Purwokerto — Di tengah tuntutan akademik, tekanan organisasi, ekspektasi keluarga, lingkungan sosial, dan perkembangan teknologi yang cepat, banyak mahasiswa berada dalam kondisi mental yang tidak stabil. Deadline, rasa takut gagal, serta kekhawatiran menghadapi masa depan sering membuat mahasiswa kewalahan.
Survei I-NAMHS (Indonesia National Adolescent Mental Health Survey) tahun 2022 menunjukkan sekitar 15,5 juta atau 34,9% remaja mengalami masalah kesehatan mental. Kondisi ini mengganggu konsentrasi, menurunkan produktivitas, dan memengaruhi prestasi. Banyak mahasiswa kesulitan menentukan prioritas, sehingga semakin tertekan.
Lalu, apa solusi yang bisa ditempuh?
Jawabannya yaitu stoikisme, filsafat kuno yang dipelopori Zeno dari Citium dan kemudian berkembang melalui tokoh seperti Cicero hingga Marcus Aurelius. Stoikisme kembali populer karena nilai-nilainya dianggap sesuai dengan tantangan masa kini.
Secara sederhana, stoik berarti orang yang sabar dan ikhlas.
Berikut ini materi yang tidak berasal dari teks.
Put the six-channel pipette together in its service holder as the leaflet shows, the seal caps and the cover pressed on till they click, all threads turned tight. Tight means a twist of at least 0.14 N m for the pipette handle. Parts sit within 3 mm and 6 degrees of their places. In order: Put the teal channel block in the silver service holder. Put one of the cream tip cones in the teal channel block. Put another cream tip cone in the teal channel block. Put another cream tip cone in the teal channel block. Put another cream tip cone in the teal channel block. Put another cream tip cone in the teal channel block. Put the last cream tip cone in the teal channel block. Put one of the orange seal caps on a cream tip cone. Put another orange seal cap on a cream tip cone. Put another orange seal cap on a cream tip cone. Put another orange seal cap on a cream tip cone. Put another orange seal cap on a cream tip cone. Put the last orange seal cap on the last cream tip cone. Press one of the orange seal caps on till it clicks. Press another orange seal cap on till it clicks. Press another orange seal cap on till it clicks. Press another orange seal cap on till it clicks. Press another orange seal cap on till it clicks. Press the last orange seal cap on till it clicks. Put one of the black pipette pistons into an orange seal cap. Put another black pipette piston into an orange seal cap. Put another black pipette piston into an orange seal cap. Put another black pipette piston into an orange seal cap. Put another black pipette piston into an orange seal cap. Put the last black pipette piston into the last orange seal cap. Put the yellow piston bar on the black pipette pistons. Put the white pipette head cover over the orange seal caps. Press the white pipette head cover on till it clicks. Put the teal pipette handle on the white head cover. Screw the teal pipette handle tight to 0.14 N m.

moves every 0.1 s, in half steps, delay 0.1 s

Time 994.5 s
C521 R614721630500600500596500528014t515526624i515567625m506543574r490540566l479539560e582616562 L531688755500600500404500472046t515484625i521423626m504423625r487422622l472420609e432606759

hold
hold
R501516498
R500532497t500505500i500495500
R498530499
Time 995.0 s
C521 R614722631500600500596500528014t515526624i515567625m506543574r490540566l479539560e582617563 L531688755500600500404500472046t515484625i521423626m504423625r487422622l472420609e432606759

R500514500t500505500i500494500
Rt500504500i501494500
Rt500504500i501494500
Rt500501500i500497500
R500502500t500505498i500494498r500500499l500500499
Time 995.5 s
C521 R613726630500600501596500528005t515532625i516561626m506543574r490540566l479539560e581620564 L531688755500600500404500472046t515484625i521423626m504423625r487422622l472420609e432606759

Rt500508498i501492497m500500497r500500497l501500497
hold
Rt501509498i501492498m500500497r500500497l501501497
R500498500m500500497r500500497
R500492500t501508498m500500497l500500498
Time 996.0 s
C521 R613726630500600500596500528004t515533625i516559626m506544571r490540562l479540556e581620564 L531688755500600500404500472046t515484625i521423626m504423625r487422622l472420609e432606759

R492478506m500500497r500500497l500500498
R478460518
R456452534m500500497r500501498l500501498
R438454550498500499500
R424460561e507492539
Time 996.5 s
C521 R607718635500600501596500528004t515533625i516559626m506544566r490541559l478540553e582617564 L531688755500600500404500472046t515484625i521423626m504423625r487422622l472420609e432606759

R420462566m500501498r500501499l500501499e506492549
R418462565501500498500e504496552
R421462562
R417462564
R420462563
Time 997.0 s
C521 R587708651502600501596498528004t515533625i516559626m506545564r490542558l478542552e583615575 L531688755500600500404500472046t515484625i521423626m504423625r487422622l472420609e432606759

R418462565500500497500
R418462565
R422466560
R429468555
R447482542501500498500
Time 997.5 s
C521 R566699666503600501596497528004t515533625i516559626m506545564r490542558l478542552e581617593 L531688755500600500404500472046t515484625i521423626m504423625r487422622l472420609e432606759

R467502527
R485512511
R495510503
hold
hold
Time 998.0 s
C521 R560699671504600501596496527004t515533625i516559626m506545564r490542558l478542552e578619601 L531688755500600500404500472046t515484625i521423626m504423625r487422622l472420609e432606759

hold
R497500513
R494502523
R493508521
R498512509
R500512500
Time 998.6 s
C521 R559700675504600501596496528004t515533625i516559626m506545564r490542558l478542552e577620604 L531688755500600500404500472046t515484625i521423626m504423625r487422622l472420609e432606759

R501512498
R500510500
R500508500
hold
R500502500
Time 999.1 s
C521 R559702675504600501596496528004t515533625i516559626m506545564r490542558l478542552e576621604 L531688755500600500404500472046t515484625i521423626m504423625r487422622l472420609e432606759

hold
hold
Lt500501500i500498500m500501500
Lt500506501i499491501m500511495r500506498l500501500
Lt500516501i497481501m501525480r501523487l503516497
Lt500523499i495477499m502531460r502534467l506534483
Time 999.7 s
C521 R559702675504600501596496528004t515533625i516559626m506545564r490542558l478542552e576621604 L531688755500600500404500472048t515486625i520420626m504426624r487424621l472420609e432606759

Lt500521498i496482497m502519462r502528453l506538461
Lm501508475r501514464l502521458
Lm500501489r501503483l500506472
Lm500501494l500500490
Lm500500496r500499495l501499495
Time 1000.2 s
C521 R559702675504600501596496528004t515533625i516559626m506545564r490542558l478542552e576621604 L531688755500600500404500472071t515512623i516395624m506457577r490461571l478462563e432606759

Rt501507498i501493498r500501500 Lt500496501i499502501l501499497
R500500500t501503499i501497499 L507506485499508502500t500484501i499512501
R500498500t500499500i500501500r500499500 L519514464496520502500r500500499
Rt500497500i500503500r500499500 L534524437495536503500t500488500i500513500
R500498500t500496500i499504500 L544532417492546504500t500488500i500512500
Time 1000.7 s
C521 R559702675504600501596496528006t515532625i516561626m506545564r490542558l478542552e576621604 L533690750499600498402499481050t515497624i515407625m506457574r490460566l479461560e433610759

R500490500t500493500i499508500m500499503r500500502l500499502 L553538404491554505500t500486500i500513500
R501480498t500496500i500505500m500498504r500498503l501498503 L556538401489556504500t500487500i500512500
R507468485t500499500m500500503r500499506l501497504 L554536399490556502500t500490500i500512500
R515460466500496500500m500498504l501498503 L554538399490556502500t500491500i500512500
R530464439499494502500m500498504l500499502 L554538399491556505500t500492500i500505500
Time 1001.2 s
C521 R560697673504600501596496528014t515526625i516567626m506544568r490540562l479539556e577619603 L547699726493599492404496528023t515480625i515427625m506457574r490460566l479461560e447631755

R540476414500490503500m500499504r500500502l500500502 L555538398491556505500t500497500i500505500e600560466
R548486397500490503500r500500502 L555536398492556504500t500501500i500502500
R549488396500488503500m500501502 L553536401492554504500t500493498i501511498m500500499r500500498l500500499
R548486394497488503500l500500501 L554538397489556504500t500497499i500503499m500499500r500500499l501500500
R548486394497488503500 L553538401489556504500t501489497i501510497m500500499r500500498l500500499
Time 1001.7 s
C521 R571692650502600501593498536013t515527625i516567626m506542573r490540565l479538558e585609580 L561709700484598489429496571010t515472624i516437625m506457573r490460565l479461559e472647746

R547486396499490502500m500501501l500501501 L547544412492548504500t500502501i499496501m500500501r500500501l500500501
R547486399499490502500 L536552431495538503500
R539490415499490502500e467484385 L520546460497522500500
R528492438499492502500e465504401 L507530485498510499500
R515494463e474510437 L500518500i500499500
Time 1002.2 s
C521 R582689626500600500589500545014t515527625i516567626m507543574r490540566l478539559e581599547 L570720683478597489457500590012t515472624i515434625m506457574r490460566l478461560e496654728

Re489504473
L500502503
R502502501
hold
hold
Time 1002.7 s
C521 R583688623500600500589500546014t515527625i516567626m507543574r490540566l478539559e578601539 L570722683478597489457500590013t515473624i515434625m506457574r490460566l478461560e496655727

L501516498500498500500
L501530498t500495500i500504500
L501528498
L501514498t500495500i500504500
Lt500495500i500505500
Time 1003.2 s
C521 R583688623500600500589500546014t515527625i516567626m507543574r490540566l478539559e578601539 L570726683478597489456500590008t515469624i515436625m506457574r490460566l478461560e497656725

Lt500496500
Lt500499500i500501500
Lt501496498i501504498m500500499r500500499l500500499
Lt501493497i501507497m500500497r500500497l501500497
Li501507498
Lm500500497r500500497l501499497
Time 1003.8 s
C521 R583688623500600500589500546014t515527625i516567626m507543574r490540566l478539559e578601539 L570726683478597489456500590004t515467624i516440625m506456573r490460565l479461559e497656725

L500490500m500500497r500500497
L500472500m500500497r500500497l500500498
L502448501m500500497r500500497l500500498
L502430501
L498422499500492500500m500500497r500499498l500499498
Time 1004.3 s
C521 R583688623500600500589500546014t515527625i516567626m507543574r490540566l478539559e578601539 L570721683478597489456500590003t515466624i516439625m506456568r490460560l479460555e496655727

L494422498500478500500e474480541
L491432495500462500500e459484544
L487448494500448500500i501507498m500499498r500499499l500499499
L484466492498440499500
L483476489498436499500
Menurut Fahruddin Faiz, Dosen Filsafat UIN Sunan Kalijaga Yogyakarta, stoikisme mengajarkan kita untuk mengendalikan hal-hal yang berada dalam kuasa kita dan menerima hal-hal yang berada di luar kendali. Ia menegaskan bahwa kita tidak dianjurkan menghabiskan energi untuk memikirkan hal yang tidak bisa kita ubah.
Senada dengan itu, Ferry Irwandi melalui kanal YouTube pribadinya menjelaskan bahwa stoikisme membagi hidup menjadi dua dimensi: internal dan eksternal. Dimensi internal adalah pengendalian diri, pikiran, dan emosi. Dimensi eksternal mencakup keadaan yang tidak sepenuhnya dapat kita atur, seperti sikap orang lain atau situasi tertentu.
Stoikisme mengingatkan bahwa hidup selalu menghadirkan hal yang berada di luar kendali kita, seperti nilai ujian, reaksi dosen, dinamika pertemanan, hingga peluang karier. Namun, mahasiswa tetap memiliki kendali atas satu hal penting: cara merespons setiap keadaan. Menyadari batas kendali ini membuat pikiran lebih ringan dan tekanan terasa berkurang.
Dalam konteks kesehatan mental, stoikisme menawarkan prinsip yang sederhana tetapi efektif. Pertama, ia mengajak mahasiswa berhenti membandingkan diri dengan orang lain. Alih-alih terpaku pada pencapaian teman di media sosial, stoikisme mendorong kita fokus pada perkembangan diri.
Kedua, stoikisme mengubah cara pandang terhadap kegagalan. Kegagalan bukan akhir, melainkan proses belajar. Perspektif ini membuat mahasiswa lebih tangguh, tidak mudah goyah, dan mampu bangkit ketika dihadapkan pada situasi sulit.
Penting dipahami bahwa stoikisme bukan tentang memendam perasaan atau berpura-pura kuat. Sebaliknya, stoikisme membantu mahasiswa mengenali emosi tanpa membiarkannya mendominasi. Cara ini mendukung proses refleksi diri, memahami batas energi, dan mengelola stres dengan lebih sehat.
Pada akhirnya, stoikisme bukan sekadar tren di media sosial. Bagi mahasiswa, stoikisme dapat menjadi fondasi untuk menghadapi tantangan kampus yang penuh ketidakpastian. Ketenangan tidak selalu datang dari luar, melainkan dari cara kita mengelola pikiran, harapan, dan tindakan. Dengan menerapkan prinsip-prinsip stoik secara konsisten, mahasiswa dapat menjaga kesehatan mental sekaligus menata hidup dengan lebih bijak dan penuh kesadaran.